Charting the Waters: Exploring Kubernetes Basics Through a Security Researcher’s Lens
Introduction
Driven by the motivation detailed in my previous post, I’ve set out to deconstruct Kubernetes into its core components. In this article, I’ll outline Kubernetes’ fundamental concepts and share my initial impressions, laying solid foundation before we move onto more hands-on approach.
What is Kubernetes?
Kubernetes is a powerful, open-source platform designed to manage and scale containerised applications. To put it simply, it helps you run and control your software without worrying about the specific hardware it’s running on.

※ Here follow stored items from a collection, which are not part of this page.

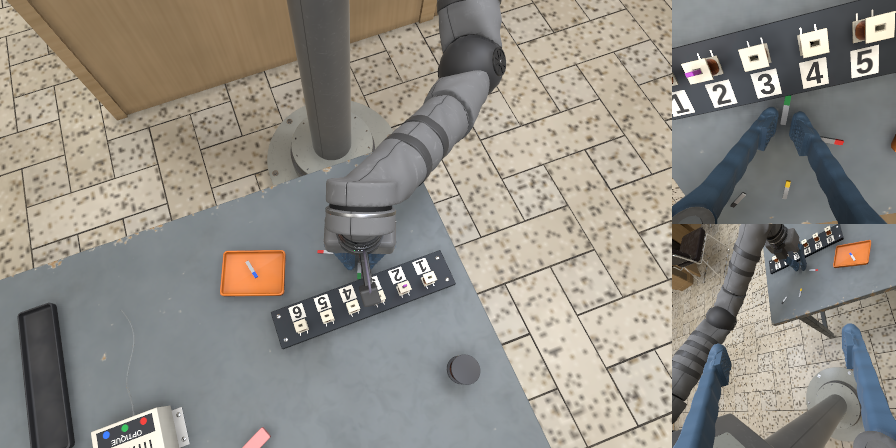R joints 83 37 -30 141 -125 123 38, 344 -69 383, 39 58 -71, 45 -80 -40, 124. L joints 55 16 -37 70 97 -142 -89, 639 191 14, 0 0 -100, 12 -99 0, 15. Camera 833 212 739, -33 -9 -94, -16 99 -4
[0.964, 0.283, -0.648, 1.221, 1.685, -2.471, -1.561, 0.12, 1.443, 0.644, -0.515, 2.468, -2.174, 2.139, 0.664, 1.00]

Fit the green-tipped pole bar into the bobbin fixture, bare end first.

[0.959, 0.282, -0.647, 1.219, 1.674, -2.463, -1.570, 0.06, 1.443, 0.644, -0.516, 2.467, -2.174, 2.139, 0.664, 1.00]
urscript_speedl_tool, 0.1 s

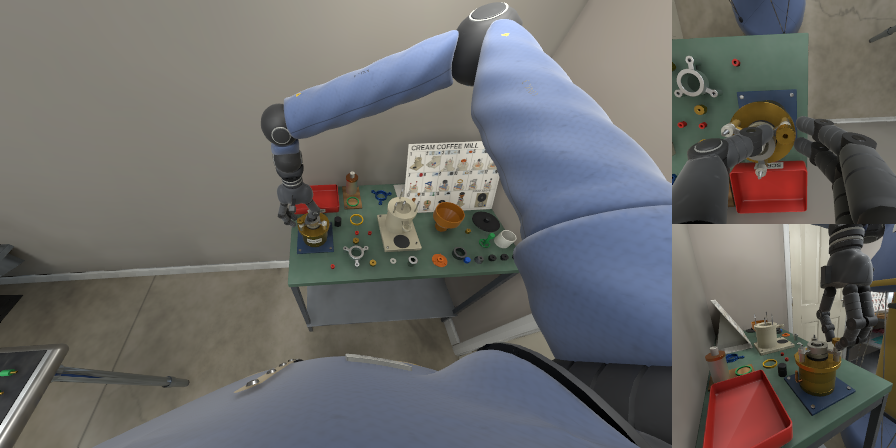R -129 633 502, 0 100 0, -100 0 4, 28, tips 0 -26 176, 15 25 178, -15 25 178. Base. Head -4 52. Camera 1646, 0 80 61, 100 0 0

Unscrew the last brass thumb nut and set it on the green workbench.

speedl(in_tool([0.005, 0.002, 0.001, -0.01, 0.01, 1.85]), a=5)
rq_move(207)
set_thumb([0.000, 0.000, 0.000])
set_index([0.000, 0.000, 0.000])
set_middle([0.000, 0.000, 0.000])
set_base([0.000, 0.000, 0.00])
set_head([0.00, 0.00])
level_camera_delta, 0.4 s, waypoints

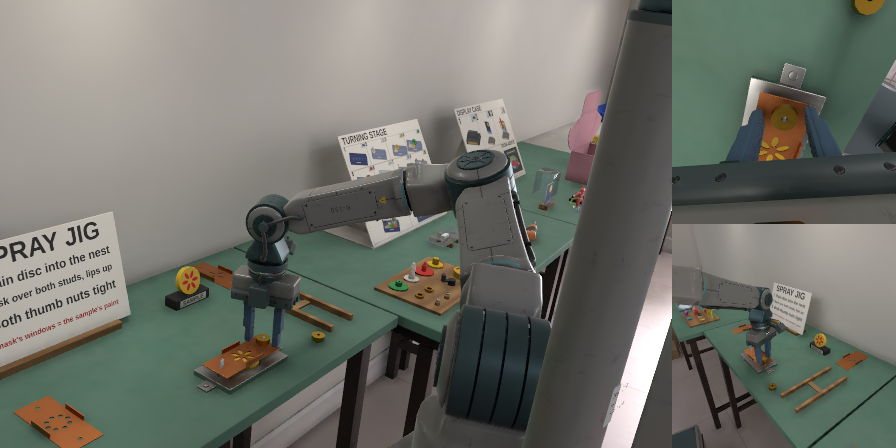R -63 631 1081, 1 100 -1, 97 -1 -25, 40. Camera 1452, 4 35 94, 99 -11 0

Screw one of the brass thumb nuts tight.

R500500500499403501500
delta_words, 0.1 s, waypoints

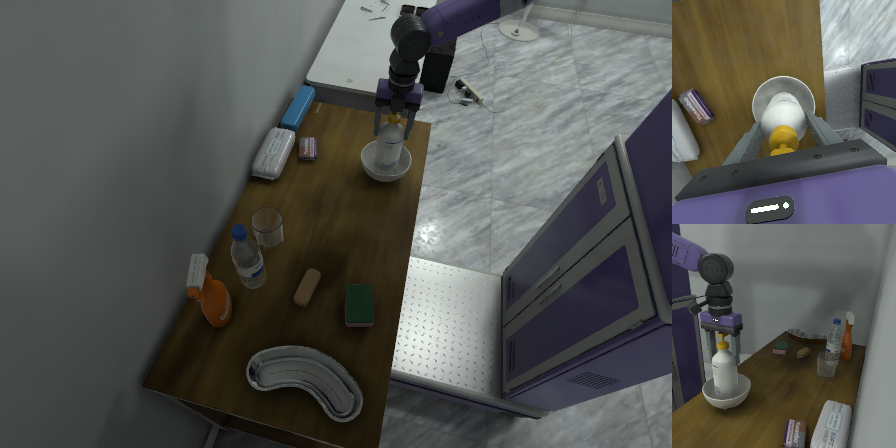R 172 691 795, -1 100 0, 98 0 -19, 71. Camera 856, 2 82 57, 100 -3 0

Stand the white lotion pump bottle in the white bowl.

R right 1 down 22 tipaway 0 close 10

Here’s how it works: Kubernetes abstracts away the details of the physical machines (like servers) and offers a consistent environment for your applications. This means you can deploy and scale your apps across various types of infrastructure — be it physical servers, virtual machines, or cloud services — without changing how you manage them.
Think of Kubernetes as a “reverse virtual machine.” Instead of splitting a single server into multiple virtual systems, it combines multiple servers into a unified system for running your applications. After setting it up, you don’t need to manage the hardware directly. If you need more resources, you can simply add more servers to your cluster. Kubernetes handles the underlying complexity and lets you focus on directing what services you need and how they should run, without worrying about the physical infrastructure.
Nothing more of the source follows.